NIPS preprint available

Mon Jan 17 23:53:20 EST 1994

Temporal Difference Learning of Position Evaluation in the Game of Go
---------------------------------------------------------------------

    Nicol N. Schraudolph    Peter Dayan    Terrence J. Sejnowski

              Computational Neurobiology Laboratory
            The Salk Institute for Biological Studies
                     San Diego, CA 92186-5800

Abstract:

The game of Go has a high branching factor that defeats the tree search
approach used in computer chess, and long-range spatiotemporal inter-
actions that make position evaluation extremely difficult.  Development
of conventional Go programs is hampered by their knowledge-intensive
nature.  We demonstrate a viable alternative by training networks to
evaluate Go positions via temporal difference (TD) learning.

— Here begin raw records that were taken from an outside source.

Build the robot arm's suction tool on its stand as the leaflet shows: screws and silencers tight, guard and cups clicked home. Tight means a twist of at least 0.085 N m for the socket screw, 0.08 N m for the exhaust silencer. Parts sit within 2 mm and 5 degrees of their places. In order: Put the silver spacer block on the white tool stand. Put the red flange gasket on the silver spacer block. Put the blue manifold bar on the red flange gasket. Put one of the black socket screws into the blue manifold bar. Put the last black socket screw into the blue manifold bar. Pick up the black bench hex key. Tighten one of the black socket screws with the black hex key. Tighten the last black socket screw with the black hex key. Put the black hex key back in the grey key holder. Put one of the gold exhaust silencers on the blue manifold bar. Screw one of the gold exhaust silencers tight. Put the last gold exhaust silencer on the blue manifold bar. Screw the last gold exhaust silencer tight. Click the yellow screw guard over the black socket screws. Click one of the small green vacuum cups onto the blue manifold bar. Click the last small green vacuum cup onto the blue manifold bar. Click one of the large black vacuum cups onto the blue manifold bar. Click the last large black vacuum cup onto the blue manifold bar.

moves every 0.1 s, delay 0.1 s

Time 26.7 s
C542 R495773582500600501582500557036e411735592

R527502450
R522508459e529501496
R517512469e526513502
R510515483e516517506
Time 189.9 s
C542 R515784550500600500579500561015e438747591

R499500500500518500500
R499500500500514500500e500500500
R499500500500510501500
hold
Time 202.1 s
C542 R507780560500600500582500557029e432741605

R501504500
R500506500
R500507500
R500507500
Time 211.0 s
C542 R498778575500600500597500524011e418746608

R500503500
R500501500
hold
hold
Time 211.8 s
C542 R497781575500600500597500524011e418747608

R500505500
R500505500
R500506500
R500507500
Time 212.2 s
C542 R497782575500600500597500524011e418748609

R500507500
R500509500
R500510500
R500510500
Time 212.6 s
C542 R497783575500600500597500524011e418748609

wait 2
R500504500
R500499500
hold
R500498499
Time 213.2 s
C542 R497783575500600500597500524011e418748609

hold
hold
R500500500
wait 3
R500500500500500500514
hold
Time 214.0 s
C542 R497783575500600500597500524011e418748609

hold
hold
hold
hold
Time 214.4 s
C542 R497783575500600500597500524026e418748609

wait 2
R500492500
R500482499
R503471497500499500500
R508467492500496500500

Our approach is based on network architectures that reflect the spatial
organization of both input and reinforcement signals on the Go board,
and training protocols that provide exposure to competent (though un-
labelled) play.  These techniques yield far better performance than
undifferentiated networks trained by self-play alone.  A network with
less than 500 weights learned within 3,000 games of 9x9 Go a position
evaluation function that enables a primitive one-ply search to defeat
a commercial Go program at a low playing level.

--------

A preprint of the above paper is available by anonymous ftp from salk.edu
(192.31.153.101), file pub/schraudo/nips93.ps.Z.  (If you do not have ftp
access to the Internet, send the message "help" to ftpmail at decwrl.dec.com
for information on ftp-by-email service.)